The simple rule throughout this article is the three steps design process:

Thus, you need to consider the following before designing:

  • How to make the decision?
    The structure of a design system
  • How to organize and manage?
    Design with a tool (Figma)
  • How to use it?
    Connect to design token

I want to present my ways by using Figma for only one reason is Figma has what both designers and developers need.

TL;DR

The structure of a design system

The important thing is sustainable with the following fundamental properties: Scalable, Consistency, Accessible. We have three layers of use in a design system:

  • Layer 1 — Core/Foundation: If you have already read https://designsystemchecklist.com/, you can imagine this layer is focused on describing the design token — you can learn more about design tokens in my article here. Which are designed in this class include Colour, Layout*, Typography*, Iconography.
  • Layer 2 — Platform/Component: We aim to design a cross-platform product. However, a prominent organization will have many departments that need to be aligned with each other. For example, the front-end team has to optimize each platform’s experience, iOS and Android (maybe internal or external libraries as Google material, iOS library, so on). The Design system needs to divide into three groups which things will be in common and separately.
  • Layer 3 — Application: The project files will apply the libraries in those two layers above.
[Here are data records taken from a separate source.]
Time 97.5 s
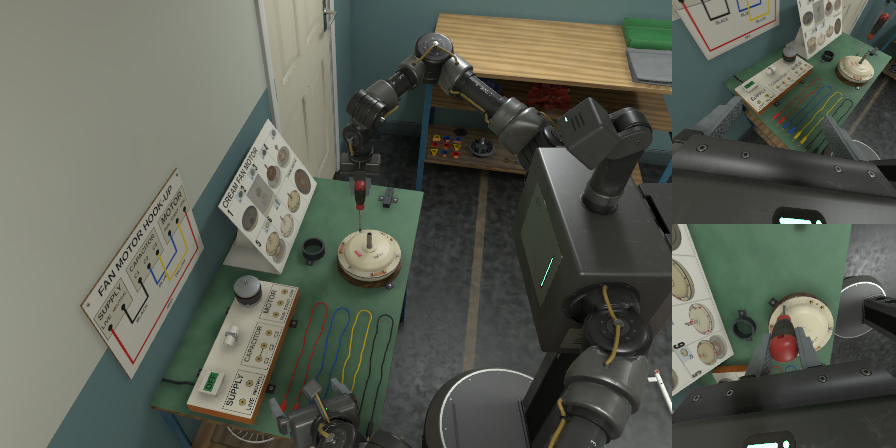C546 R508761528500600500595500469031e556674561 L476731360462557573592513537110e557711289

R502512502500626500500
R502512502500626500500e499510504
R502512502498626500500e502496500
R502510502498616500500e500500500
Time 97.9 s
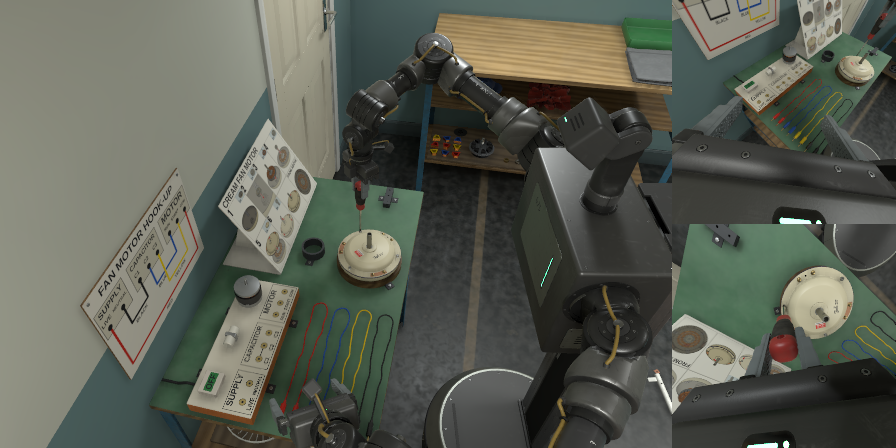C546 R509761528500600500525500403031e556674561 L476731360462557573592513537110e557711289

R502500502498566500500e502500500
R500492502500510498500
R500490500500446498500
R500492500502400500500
Core/Foundation and Platform/Component layers must be public to share for layer 3 can access.

Design with Figma

Before designing, we consider the OOAD methodology to create the component with Figma.

The object’s anatomy

We consider the building blocks of Object-oriented. The description of an object includes the following:

  • Classes: classify the objects are the same structure into a group (make object’s variants).
  • Objects: analyze their structure.
  • Methods: its interaction when reacting, such as the methods of a button are active, inactive, hover, filled, or on load focused, loading, etc.
  • Attributes: its appearance to describe how does it look, such as color, typography, size, border radius, padding, and its style such as dark/light, long/short, so on. Or by use cases such as web/mobile/tablet screen break-point, default/customized, something like that. These attributes will be overridden when use.
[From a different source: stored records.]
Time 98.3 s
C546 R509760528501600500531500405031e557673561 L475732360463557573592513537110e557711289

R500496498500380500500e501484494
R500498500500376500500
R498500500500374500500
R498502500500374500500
See more What is an Object?

After all of the decisions above, the UI designer must link the properties (defined in Foundation), relationships, and make the components, then group them into the classes with their variants.

Design tokens

As you know, at this layer (Foundation), we have to design these tokens:

  • Colour
  • Layout
  • Typography*: they depend on the platform (iOS, Android, web).
  • Iconography

I love to use this plugin Figma Tokens to generate tokens with my JSON file and make them in Figma quickly.

The biggest challenge is the designer has to name the tokens with a well-defined rule. I prefer to apply CTI, BEM, or ABEM for naming in Layer 2 (Platform/Component) and 3 (Application).

Design buttons

Define the button’s variant
Analyze the button's structure.
Example: Design the button’s variant with Figma

Design a form

Example: Design the forms with Figma

Design an abstract object

There are two things we need to understand first when deciding to create an object (nesting):

Usage: define the use cases. When does it is used? Maybe we need to based on the design principle described in the Design language.

Anatomy (Its structure): decompose the object to answer the questions:

  • How many parts does it include?
  • Where do they come from?
  • Which objects must create new?
  • Is it possible to overrides the available things in the design system then nesting them to build this object? What are its integrity and accessibility?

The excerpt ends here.